The sound doesn't torture your ears either.  While they're nowhere near the equivalent of digital samples, the sounds sound okay and are bearable. I never got annoyed of the chimes and the rings, or the sound of a Cure spell being put to use.  The music is pretty good, as well, but it's nowhere near epic, and the dungeon music can get a bit corny.  In fact, quite a few tunes in the game are just plain -- but the battle music, boss music, and some themes are quite well done and fitting to the situation.  Just don't expect a symphony.


"Um. I say run. " Hey look, it's a big mechanical thing! Plothole, no?  

Don't expect the game to be overly easy, either. It has its moments where you have to sit there and gain gold, or gain hit points and stats. It also has bosses where you have to try over and over again before you figure out how to beat them. Then there are the dungeons where typically nasty enemies bear down on you.  You just have to be patient, build up that gold, and all the top tier weapons in the current area's shops will do the job for you.  Like the prequel, the game requires lots of patience, and in turn requires time -- the game takes a good 20 hours or so (hey, it may seem short, but it's an early 90's Gameboy RPG).  At the very least, this game is nowhere near as difficult as the original Final Fantasy, and much of its difficulty stems from an inadequate arsenal rather than inadequate status.
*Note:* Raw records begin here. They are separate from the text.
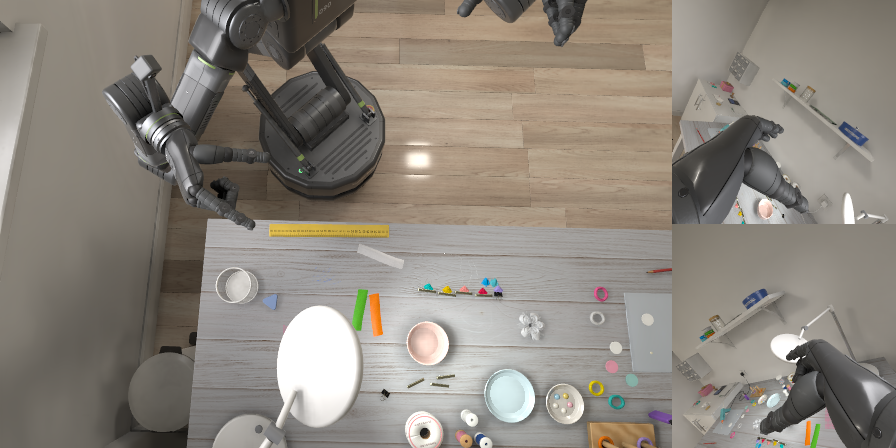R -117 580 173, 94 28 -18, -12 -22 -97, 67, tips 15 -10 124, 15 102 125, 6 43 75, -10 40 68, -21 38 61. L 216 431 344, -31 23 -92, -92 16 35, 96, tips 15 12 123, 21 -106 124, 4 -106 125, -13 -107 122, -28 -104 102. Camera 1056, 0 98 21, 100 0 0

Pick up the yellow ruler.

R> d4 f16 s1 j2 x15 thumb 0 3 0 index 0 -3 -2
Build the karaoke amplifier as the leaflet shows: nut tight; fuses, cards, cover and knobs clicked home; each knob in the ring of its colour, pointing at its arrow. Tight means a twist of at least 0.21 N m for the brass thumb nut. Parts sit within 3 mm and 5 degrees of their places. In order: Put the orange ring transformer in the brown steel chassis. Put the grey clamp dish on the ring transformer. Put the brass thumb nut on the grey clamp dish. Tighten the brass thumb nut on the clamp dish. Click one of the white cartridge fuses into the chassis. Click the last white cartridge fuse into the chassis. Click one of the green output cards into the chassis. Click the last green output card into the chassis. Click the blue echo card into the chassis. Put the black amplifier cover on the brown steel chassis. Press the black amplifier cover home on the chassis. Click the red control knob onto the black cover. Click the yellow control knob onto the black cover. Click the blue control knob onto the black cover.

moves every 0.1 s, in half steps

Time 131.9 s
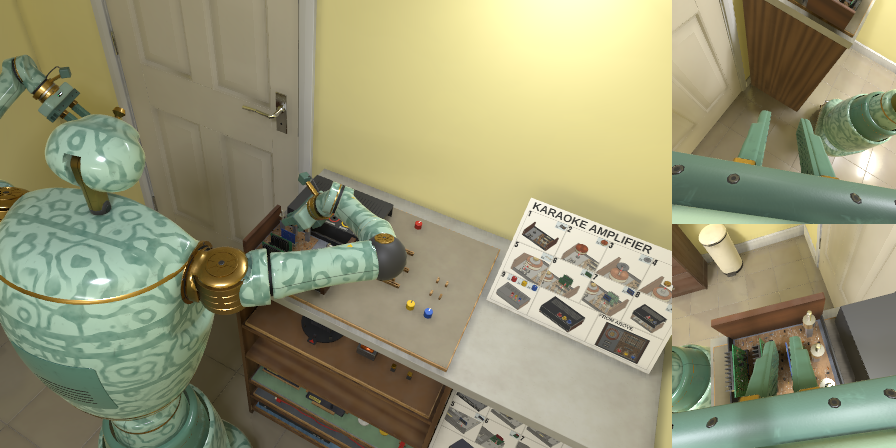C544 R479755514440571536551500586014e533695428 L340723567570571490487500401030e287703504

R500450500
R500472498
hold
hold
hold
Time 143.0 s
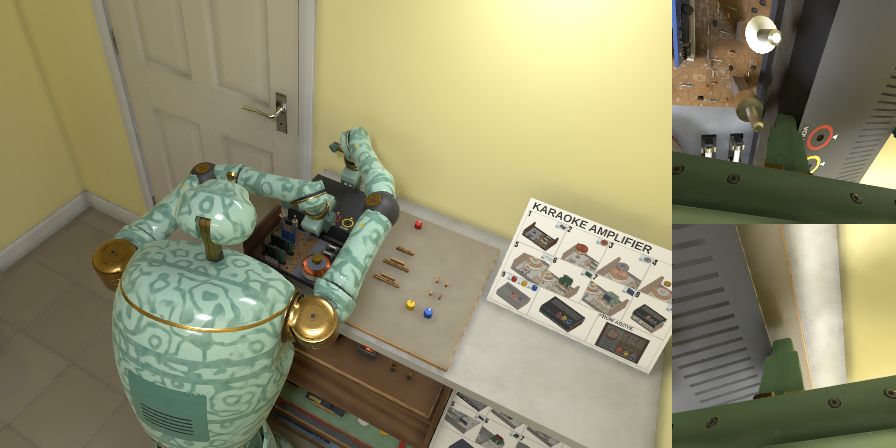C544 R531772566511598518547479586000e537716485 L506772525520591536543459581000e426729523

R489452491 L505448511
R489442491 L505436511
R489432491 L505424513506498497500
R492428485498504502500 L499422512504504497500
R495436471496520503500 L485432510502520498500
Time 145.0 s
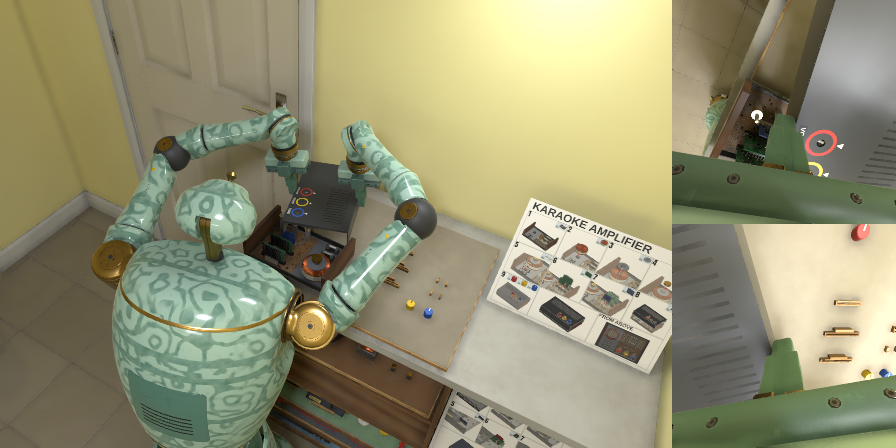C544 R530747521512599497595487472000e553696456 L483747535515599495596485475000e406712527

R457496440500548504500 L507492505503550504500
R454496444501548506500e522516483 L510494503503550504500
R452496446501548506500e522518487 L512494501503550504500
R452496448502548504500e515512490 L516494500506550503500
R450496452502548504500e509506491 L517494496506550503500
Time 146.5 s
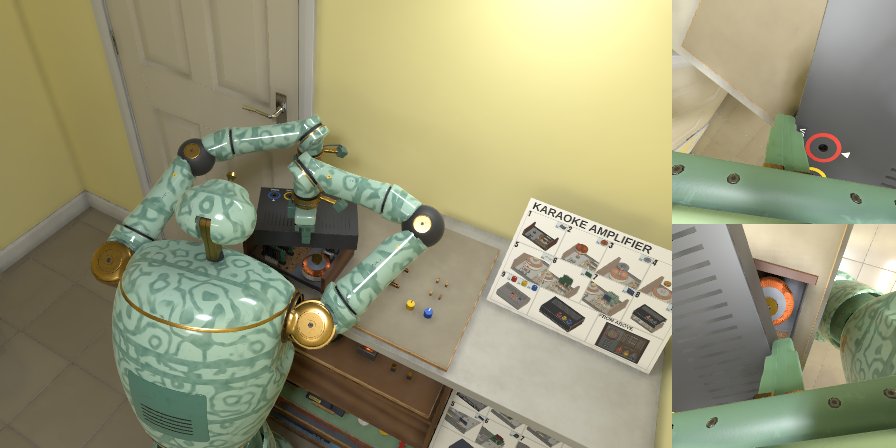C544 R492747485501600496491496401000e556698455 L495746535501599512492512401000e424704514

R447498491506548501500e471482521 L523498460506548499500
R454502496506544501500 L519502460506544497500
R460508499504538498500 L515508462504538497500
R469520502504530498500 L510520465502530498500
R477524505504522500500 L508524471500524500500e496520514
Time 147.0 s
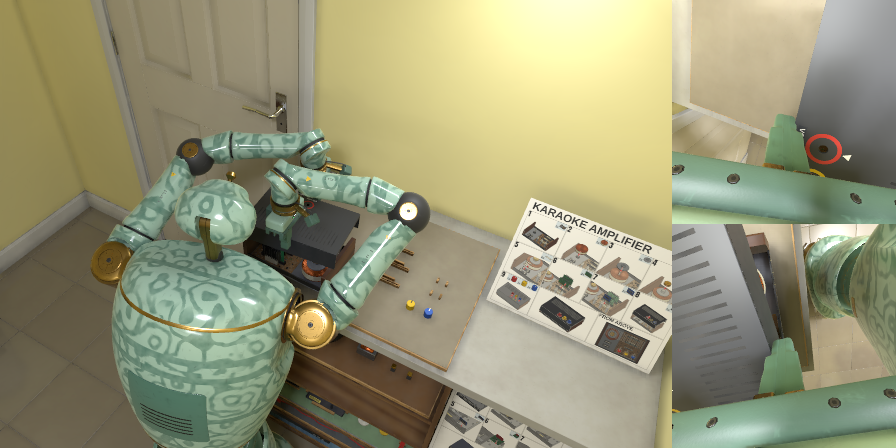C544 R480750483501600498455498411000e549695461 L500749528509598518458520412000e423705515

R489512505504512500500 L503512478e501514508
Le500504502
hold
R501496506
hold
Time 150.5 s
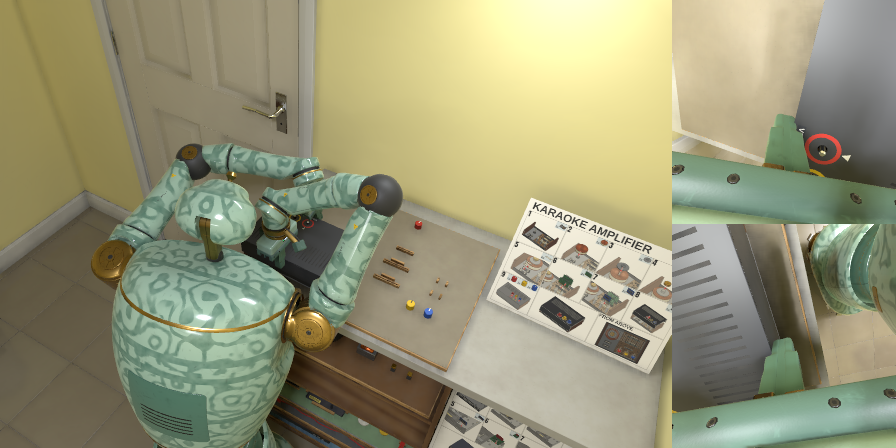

Final Fantasy Legend 2 is a good game, but it's a lot like its predecessor, only more polished. It's almost as if this game was the second quest in a Final Fantasy Legend expansion pack. And like the first game, it's *not* for everybody -- some will cling to it, and others will stay faaaar away.  Do try this game -- chances are, if you enjoyed the first game, you will definitely appreciate this offering.